The job data is horizontally partitioned across a set of directory
trees spread over one set of NFS servers.  A separate set of NFS
servers store the read-only binary roots.

The jobs are assigned to these machines by a scheduler.  A job might
take five milliseconds or five days.

Historically, we have mounted the job data trees and the various
binary roots on each application server over NFSv3.  When a job
starts, its setup binds the needed data and binaries into a jail via
nullfs, then runs the job in the jail.  This approach has worked
perfectly for 10+ years.

After I switched a server to NFSv4.1 to test that recommendation, it
started having the same load problems as NFSv4.  As a test, I altered
it to mount NFS directly in the jails for both the data and the
binaries.  As "nullfs-NFS" jobs finished and "direct NFS" jobs
started, the load and CPU usage started to fall dramatically.

The critical problem with this approach is that privileged TCP ports
are a finite resource.  At two per job, this creates two issues.

First, there's a hard limit on both simultaneous jobs per server
inconsistent with the hardware's capabilities.  Second, due to
TIME_WAIT, it places a hard limit on job throughput.  In practice,
these limits also interfere with each other; the more simultaneous
long jobs are running, the more impact TIME_WAIT has on short job
throughput.

While it's certainly possible to configure NFS not to require reserved
ports, the slightest possibility of a non-root user establishing a
session to the NFS server kills that as an option.
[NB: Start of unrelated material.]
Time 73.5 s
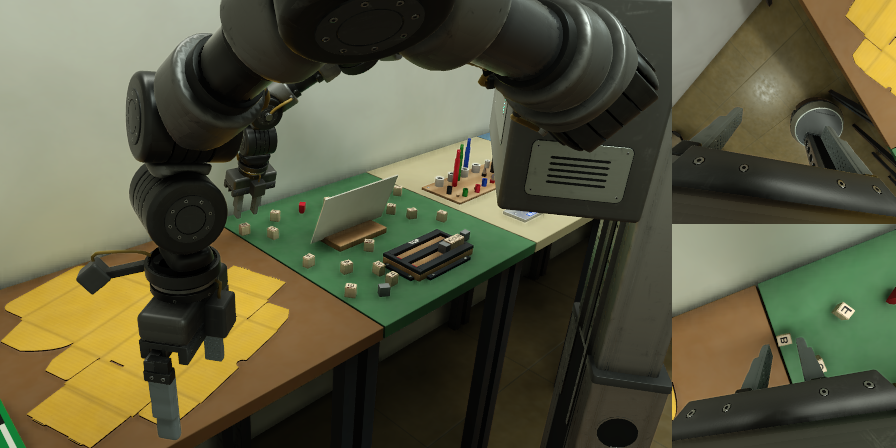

Turning down TIME_WAIT helps, though the ability to do that only on
the interface facing the NFS server would be more palatable than doing
it globally.

Adjusting net.inet.ip.portrange.lowlast does not seem to help.  The
code at sys/nfs/krpc_subr.c correctly uses ports between
IPPORT_RESERVED and IPPORT_RESERVED/2 instead of ipport_lowfirstauto
and ipport_lowlastauto.  But is that the correct place to look for
NFSv4.1?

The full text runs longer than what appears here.